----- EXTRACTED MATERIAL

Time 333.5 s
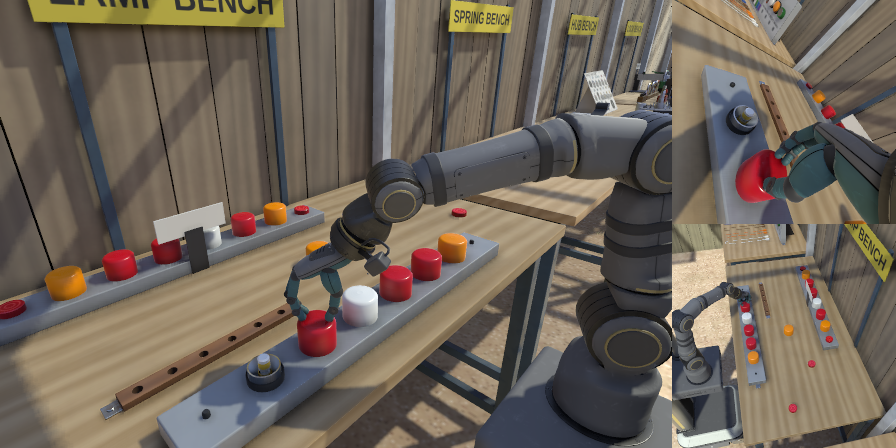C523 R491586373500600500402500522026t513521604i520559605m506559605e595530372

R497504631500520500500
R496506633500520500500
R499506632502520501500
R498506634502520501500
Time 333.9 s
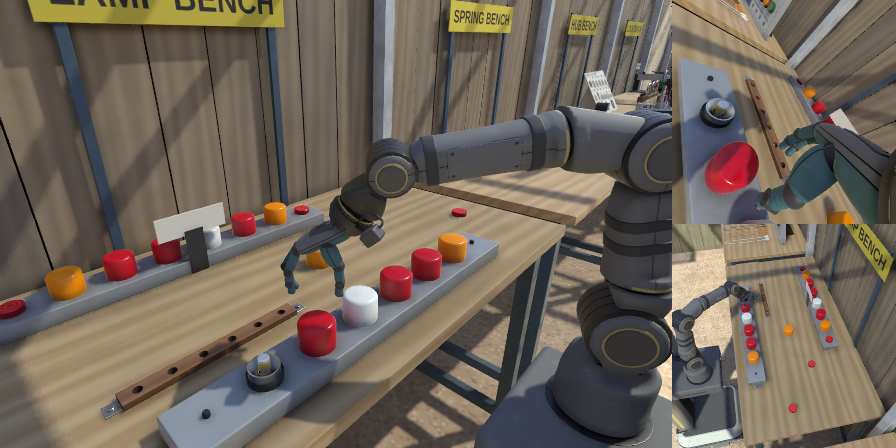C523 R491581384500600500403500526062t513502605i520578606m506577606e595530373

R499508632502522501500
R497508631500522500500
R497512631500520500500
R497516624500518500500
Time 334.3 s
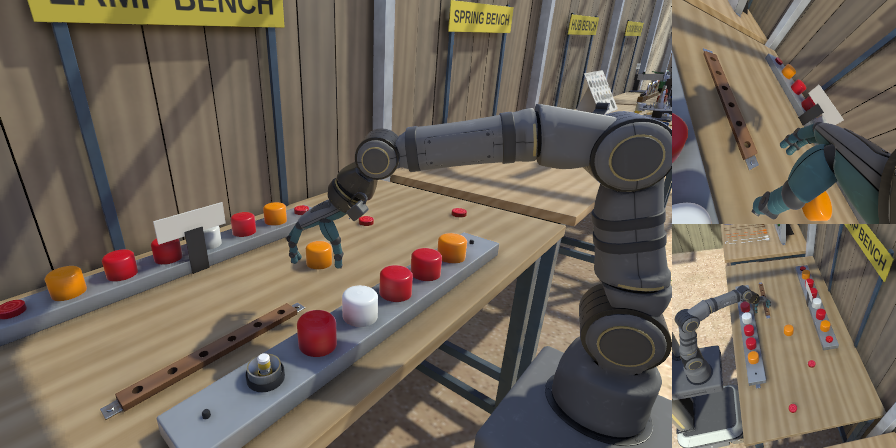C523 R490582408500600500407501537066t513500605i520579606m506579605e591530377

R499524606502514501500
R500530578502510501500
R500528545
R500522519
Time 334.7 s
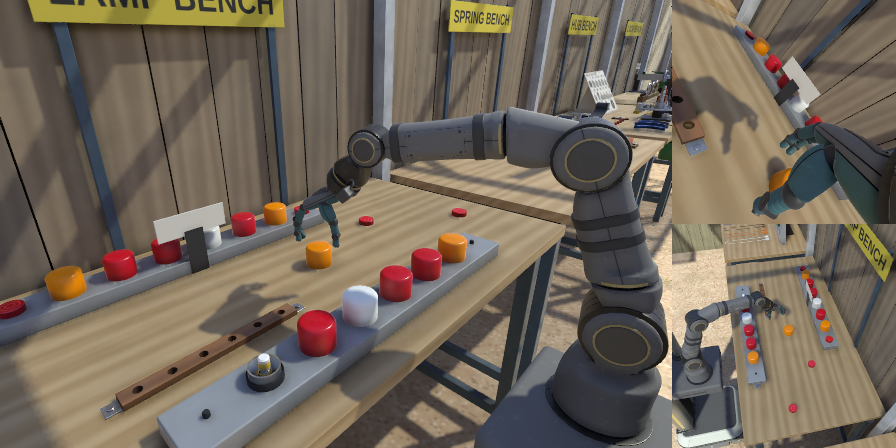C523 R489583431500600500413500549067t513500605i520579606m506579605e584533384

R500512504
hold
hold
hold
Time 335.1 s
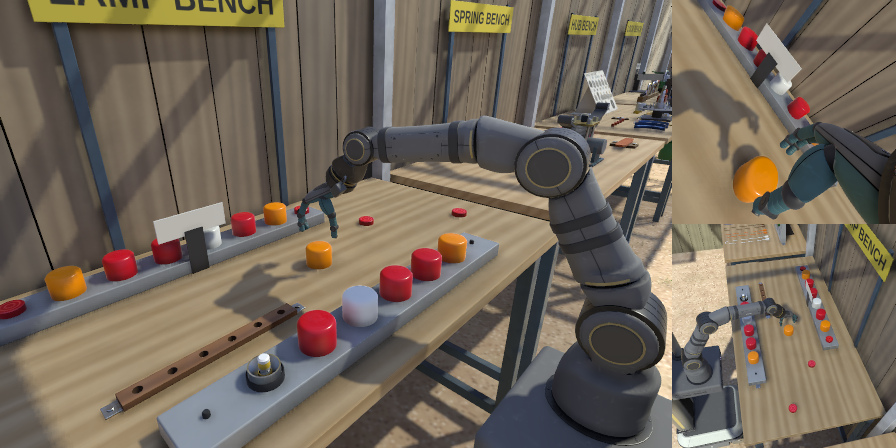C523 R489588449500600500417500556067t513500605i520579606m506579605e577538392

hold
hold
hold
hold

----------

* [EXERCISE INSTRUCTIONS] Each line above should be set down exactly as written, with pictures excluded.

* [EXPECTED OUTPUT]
Time 333.5 s
C523 R491586373500600500402500522026t513521604i520559605m506559605e595530372

R497504631500520500500
R496506633500520500500
R499506632502520501500
R498506634502520501500
Time 333.9 s
C523 R491581384500600500403500526062t513502605i520578606m506577606e595530373

R499508632502522501500
R497508631500522500500
R497512631500520500500
R497516624500518500500
Time 334.3 s
C523 R490582408500600500407501537066t513500605i520579606m506579605e591530377

R499524606502514501500
R500530578502510501500
R500528545
R500522519
Time 334.7 s
C523 R489583431500600500413500549067t513500605i520579606m506579605e584533384

R500512504
hold
hold
hold
Time 335.1 s
C523 R489588449500600500417500556067t513500605i520579606m506579605e577538392

hold
hold
hold
hold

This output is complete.